Married for Now says
My husband (second) proposed on Father’s Day. I was 50 at the time; he 5 years younger. Although we had been essentially living together for some months, I still had my own apartment, and my father was there for Father’s Day. My now husband turned to my father and said, “Sir, I’d like to ask for your daughter’s hand in marriage.” My father shot me a panicked look … his eyes saying “what should I do?”
Honestly, though well-intentioned, being proposed to in this way … being kind of by-passed entirely … didn’t sit well with me at all. But I loved him and the three of us got over this little bump that day and he and I married not long after in a beautiful outdoor ceremony.
Now that sadly that love has gone, I have to say I agree with what you say in the blog. “In fact, you may find yourself in “if it ain’t broke, don’t fix it” mode, or at a stage in life when you’re relieved that you’ll never have to marry again, which doesn’t mean you aren’t open to love in all its pragmatic splendor, only that the confines of convention no longer feel required.”
I certainly hope that my life will have another love in it, but I never want to formalize it through marriage again. At this age, what would be the point? And freedom and my own company are things I value. Thanks for another interesting blog.
BigLittleWolf says
What an interesting (surprising?) way your husband chose to propose – by asking your father. While it may sound old school and charming, like you, I think I would be taken aback, most particularly at age 50!
If I may ask, since you were living together already, and presumably happily, had you NOT married – do you think you would still be together?
Married for Now says
I wonder too … because the intimacy we shared before marriage ceased almost immediately afterwards. My husband, as it turns out, has issues with sex within marriage … I’ve heard it referred to as sexual anorexia. But by the time I realized that the problem was with him and not with me, I was already out of love and now I’m trying to find my way out of the marriage and into freedom. That’s the short version. Relationships always have complex and multiple causes for unraveling. I wonder if it’s ever one little thing.
And yes, you hit the nail on the head … I was quite taken aback and felt diminished by that, especially since I was managing a rather large program, earning an excellent income, and in no way dependent on anyone … not my soon to be husband or my father.

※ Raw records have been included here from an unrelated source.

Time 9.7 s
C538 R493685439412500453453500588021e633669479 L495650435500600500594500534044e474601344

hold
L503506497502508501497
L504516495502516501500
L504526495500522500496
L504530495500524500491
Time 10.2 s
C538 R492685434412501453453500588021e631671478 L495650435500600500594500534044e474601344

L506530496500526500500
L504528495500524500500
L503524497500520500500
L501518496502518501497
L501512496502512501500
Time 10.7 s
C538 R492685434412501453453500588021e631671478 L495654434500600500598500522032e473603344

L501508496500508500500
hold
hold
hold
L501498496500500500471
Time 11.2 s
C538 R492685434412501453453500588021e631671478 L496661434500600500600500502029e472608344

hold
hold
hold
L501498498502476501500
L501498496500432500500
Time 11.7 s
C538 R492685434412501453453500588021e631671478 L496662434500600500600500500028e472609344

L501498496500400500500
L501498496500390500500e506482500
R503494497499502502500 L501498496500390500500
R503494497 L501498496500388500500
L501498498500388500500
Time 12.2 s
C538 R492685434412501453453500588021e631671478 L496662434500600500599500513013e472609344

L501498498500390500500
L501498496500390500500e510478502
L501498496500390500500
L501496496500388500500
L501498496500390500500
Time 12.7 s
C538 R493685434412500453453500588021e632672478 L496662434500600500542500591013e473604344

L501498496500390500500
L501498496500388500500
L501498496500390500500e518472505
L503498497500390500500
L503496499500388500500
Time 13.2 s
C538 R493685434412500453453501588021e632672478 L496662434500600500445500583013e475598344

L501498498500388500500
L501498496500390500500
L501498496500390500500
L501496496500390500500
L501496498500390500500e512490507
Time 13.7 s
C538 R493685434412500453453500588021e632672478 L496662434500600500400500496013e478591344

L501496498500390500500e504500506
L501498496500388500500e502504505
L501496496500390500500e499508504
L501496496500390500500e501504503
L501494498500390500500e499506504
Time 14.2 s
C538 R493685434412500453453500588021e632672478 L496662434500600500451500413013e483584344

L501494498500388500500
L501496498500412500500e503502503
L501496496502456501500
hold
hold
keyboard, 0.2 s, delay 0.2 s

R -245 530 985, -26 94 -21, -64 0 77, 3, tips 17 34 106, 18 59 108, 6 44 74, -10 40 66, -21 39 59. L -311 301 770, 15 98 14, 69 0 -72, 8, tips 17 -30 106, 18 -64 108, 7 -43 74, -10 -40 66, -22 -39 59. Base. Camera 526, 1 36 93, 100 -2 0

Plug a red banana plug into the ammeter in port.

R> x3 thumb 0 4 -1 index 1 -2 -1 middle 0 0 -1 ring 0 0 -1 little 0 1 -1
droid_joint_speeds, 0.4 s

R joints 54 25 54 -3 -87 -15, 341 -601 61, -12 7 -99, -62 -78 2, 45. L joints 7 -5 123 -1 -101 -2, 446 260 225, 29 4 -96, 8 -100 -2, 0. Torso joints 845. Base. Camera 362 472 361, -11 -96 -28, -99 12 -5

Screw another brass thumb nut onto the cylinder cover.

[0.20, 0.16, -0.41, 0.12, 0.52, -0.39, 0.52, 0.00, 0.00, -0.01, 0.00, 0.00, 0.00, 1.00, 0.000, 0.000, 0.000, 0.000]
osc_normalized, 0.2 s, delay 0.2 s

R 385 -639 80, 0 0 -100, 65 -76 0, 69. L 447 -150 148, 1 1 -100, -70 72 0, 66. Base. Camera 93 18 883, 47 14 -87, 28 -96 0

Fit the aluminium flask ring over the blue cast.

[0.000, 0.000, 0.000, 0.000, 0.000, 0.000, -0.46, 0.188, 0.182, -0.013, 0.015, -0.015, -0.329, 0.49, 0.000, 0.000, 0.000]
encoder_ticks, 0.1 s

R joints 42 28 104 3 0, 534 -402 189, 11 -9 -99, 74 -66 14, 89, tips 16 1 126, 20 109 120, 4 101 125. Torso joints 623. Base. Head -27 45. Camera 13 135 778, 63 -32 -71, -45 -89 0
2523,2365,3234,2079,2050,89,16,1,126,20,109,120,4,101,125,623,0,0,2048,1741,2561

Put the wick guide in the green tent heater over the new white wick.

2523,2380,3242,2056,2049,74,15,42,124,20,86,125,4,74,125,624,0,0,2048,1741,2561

One other thought I have about the question of marriage when we are past the age of raising a family is that not marrying makes it so much easier to end the relationship if it isn’t working for you and never will again. Because I am married, ending the relationship would mean losing half my retirement, half of the house I bought and paid for, and a significantly diminished old age financially speaking, as I’ve supported us for years, and he is not earning any significant income at the moment. My experience would make me extremely wary of ever marrying again, but I would like to share at least part of my life with a man again someday.
BigLittleWolf says
Thank you for coming back and responding, Married for Now. These are important stories to tell. We seem enamored of the one-dimensional view of marriage regardless of a couple’s age. And the financial repercussions when we’re 50+ and it’s not going as we like can be far more significant. I don’t know why we shy away from addressing practical issues in marriage (like money), but those practical issues allow us to keep a roof over our heads and put food on the table and go to the doctor, much less anything less basic. If we’re splitting assets a little later in life, there’s less time to recoup. And of course, there’s the emotional side. No small matter.
Rudri Bhatt Patel @ Being Rudri says
My husband proposed to me almost twelve years ago. He blindfolded me and drove me to a park that held many memories for us. After I sat on the park bench, and just as I removed the blindfold, he proposed. A camera on a tripod captured it all.